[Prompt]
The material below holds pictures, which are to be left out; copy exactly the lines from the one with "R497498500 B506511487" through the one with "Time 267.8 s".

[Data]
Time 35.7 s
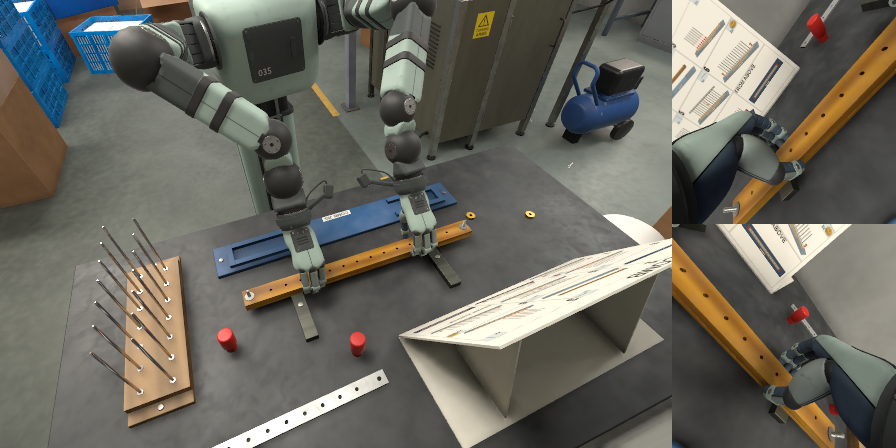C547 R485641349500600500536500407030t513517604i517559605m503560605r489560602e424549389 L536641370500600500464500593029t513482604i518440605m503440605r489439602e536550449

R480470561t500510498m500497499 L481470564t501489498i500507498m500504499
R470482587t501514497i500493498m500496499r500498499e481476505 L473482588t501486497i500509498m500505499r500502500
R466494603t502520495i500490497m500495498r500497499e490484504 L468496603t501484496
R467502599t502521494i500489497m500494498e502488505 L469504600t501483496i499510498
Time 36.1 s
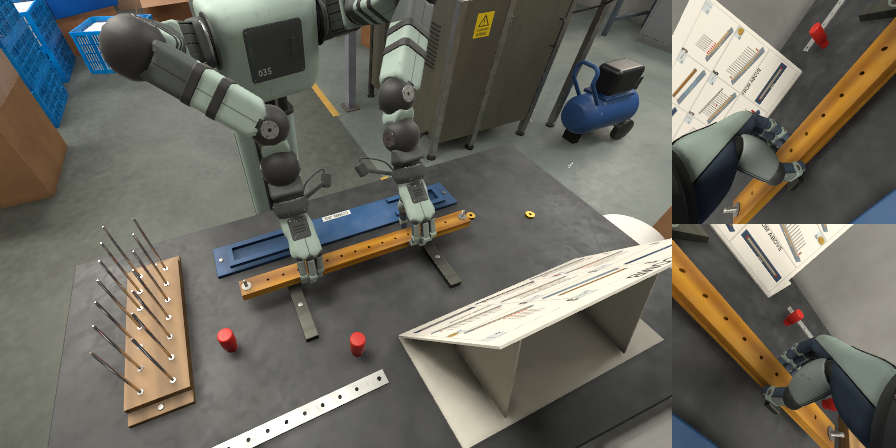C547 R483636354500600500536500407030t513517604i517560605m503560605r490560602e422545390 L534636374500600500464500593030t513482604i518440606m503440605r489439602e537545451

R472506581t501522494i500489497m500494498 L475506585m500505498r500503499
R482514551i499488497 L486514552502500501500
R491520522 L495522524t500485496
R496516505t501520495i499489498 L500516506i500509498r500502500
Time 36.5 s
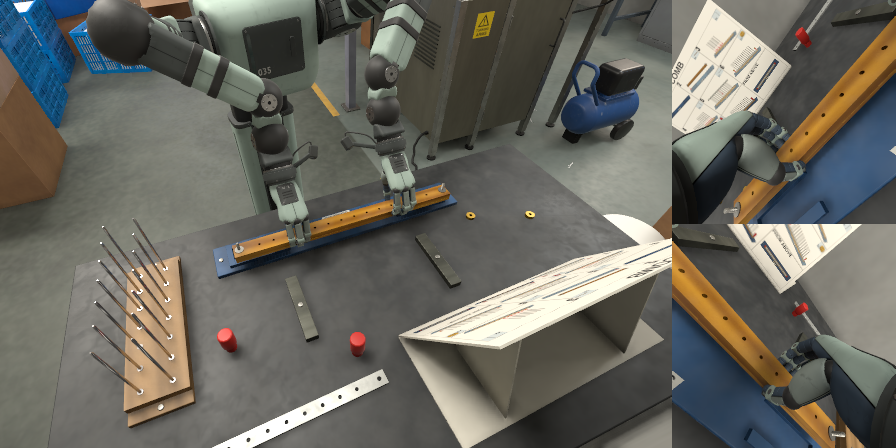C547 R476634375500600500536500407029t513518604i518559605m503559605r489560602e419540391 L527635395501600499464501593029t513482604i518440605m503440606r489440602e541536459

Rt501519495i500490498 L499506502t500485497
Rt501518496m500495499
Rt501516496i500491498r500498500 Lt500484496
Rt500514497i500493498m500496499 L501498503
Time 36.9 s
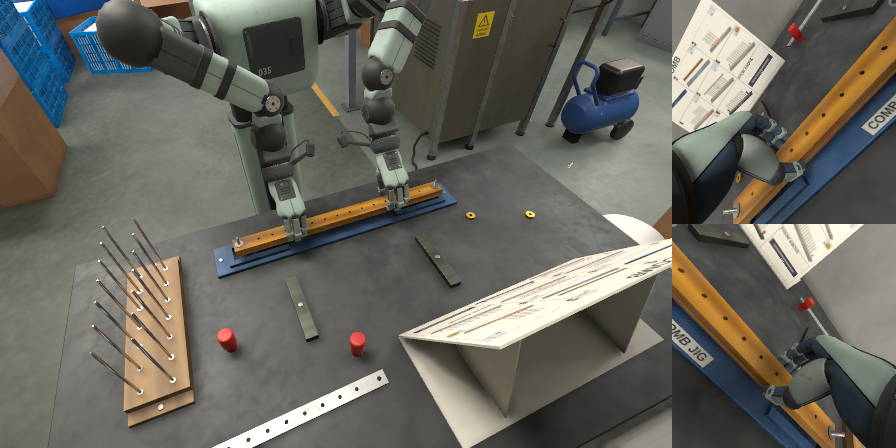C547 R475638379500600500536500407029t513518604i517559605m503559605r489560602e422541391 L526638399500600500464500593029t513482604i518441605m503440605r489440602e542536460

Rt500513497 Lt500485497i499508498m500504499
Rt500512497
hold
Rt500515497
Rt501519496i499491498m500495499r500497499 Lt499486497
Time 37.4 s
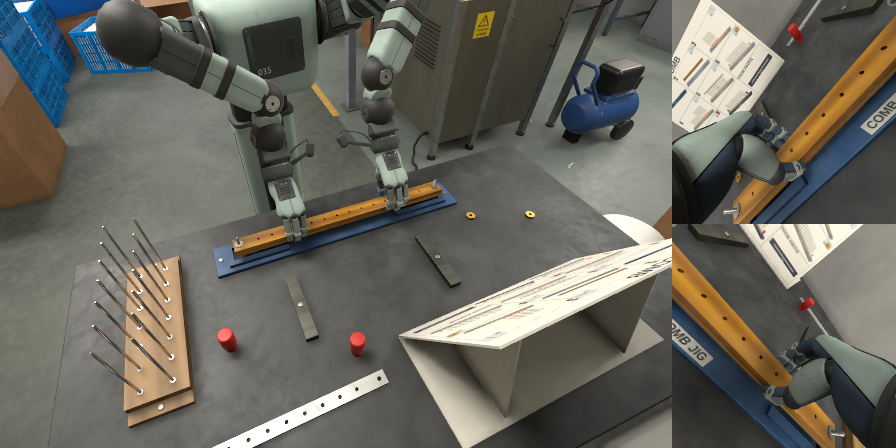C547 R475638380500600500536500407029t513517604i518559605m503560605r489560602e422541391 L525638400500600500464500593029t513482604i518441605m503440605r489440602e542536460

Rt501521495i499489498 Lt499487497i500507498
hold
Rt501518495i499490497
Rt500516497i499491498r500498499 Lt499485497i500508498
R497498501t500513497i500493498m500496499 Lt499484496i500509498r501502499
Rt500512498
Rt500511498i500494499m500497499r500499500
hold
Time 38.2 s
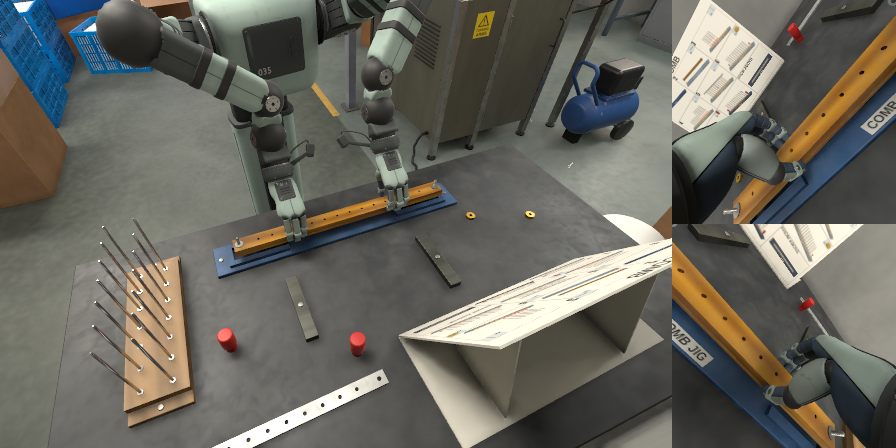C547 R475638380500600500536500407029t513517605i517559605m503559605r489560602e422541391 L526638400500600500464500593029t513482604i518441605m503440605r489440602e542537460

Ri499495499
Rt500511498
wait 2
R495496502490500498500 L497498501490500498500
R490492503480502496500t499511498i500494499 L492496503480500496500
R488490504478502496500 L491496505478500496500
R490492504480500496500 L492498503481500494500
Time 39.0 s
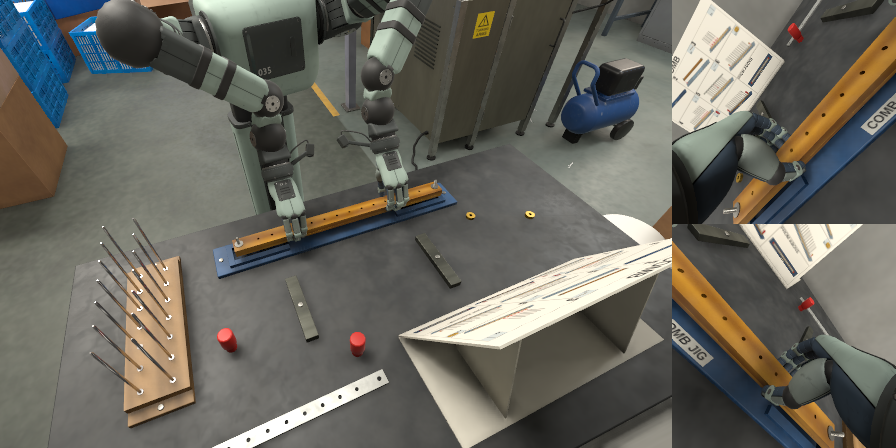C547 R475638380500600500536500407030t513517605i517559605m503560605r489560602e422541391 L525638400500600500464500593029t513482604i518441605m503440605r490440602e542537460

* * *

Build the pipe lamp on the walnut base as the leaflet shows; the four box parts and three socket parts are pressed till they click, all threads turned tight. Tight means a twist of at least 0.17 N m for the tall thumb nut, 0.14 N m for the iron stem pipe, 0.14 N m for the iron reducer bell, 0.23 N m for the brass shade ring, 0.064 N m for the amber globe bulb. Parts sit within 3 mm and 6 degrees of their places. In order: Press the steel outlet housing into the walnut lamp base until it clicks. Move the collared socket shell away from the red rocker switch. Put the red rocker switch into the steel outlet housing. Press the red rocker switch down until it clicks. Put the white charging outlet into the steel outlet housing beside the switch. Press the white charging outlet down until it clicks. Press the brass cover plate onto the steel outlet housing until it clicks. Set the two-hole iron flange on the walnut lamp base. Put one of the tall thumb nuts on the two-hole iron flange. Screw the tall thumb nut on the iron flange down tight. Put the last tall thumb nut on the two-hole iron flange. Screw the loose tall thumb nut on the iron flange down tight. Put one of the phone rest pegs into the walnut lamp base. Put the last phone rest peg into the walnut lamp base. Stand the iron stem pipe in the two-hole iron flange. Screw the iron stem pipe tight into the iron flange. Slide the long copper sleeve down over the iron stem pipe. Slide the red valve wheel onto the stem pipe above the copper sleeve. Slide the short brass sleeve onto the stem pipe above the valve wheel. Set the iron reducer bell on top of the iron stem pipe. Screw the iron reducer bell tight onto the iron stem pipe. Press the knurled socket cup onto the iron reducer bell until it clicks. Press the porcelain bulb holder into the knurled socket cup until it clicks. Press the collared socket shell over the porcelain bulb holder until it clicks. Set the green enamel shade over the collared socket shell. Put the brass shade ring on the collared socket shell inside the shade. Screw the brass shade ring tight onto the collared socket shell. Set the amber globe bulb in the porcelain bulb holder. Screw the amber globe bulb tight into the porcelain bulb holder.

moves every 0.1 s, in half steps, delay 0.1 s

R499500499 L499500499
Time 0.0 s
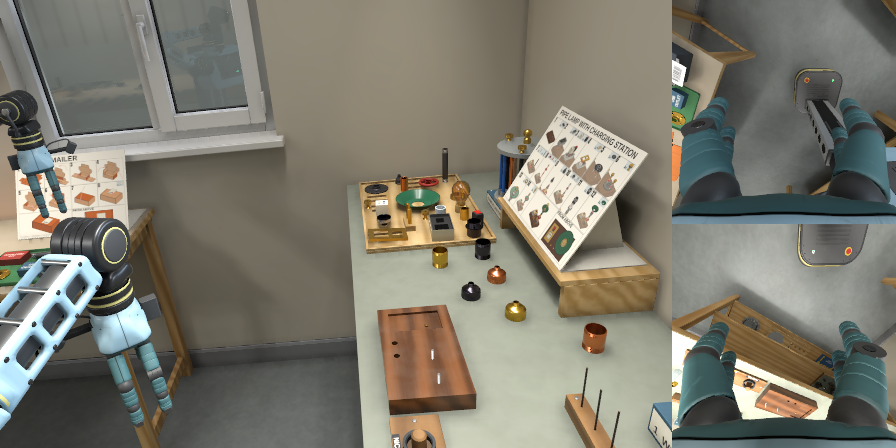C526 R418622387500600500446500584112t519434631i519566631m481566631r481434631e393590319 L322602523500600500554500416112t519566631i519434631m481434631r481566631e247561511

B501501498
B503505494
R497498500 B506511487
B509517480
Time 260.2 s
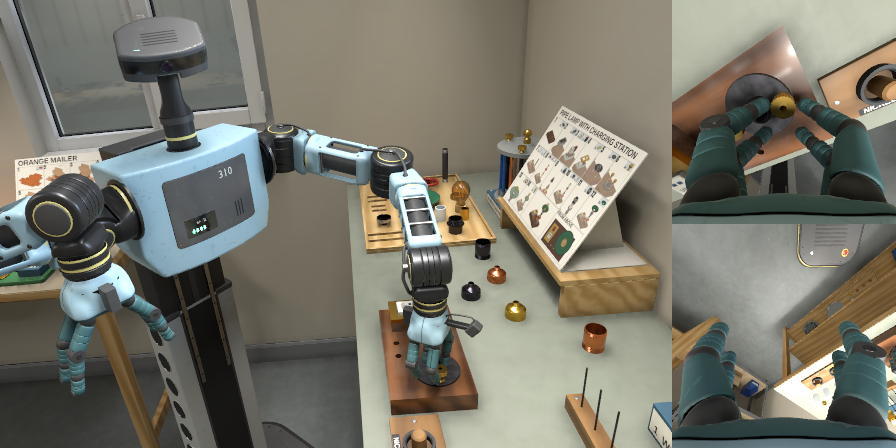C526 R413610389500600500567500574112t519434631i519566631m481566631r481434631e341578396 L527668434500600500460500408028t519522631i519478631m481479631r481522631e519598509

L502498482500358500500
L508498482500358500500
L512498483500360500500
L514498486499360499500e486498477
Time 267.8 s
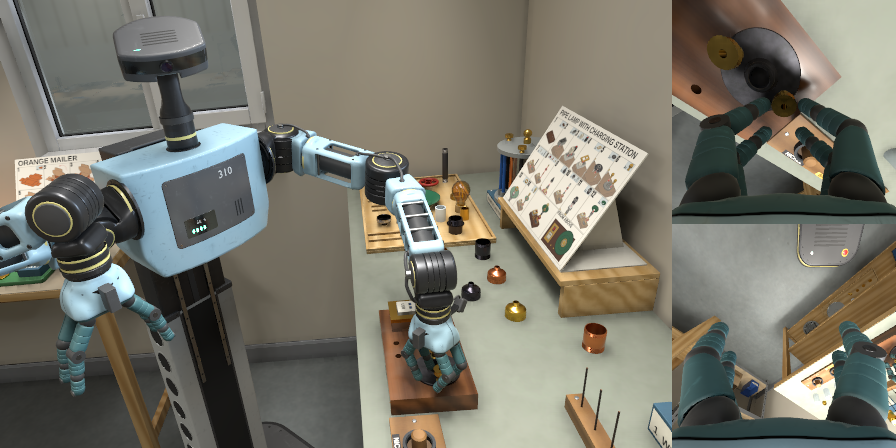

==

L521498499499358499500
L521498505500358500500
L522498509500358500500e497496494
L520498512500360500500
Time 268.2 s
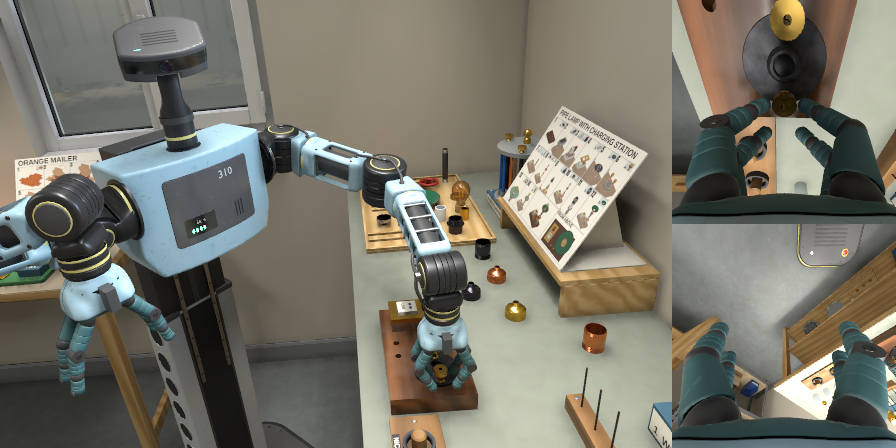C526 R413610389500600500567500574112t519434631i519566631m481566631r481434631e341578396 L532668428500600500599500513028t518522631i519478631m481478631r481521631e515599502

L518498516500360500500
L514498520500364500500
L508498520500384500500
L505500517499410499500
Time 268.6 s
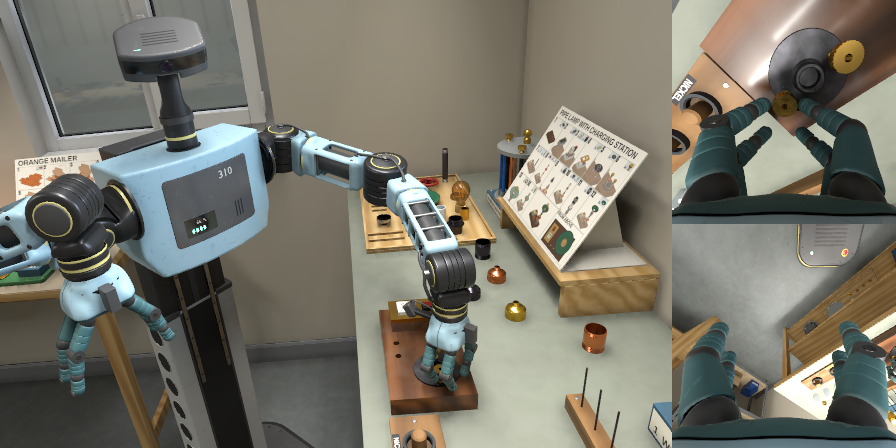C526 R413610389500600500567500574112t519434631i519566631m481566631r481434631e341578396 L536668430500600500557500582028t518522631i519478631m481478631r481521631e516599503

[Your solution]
R497498500 B506511487
B509517480
Time 260.2 s
C526 R413610389500600500567500574112t519434631i519566631m481566631r481434631e341578396 L527668434500600500460500408028t519522631i519478631m481479631r481522631e519598509

L502498482500358500500
L508498482500358500500
L512498483500360500500
L514498486499360499500e486498477
Time 267.8 s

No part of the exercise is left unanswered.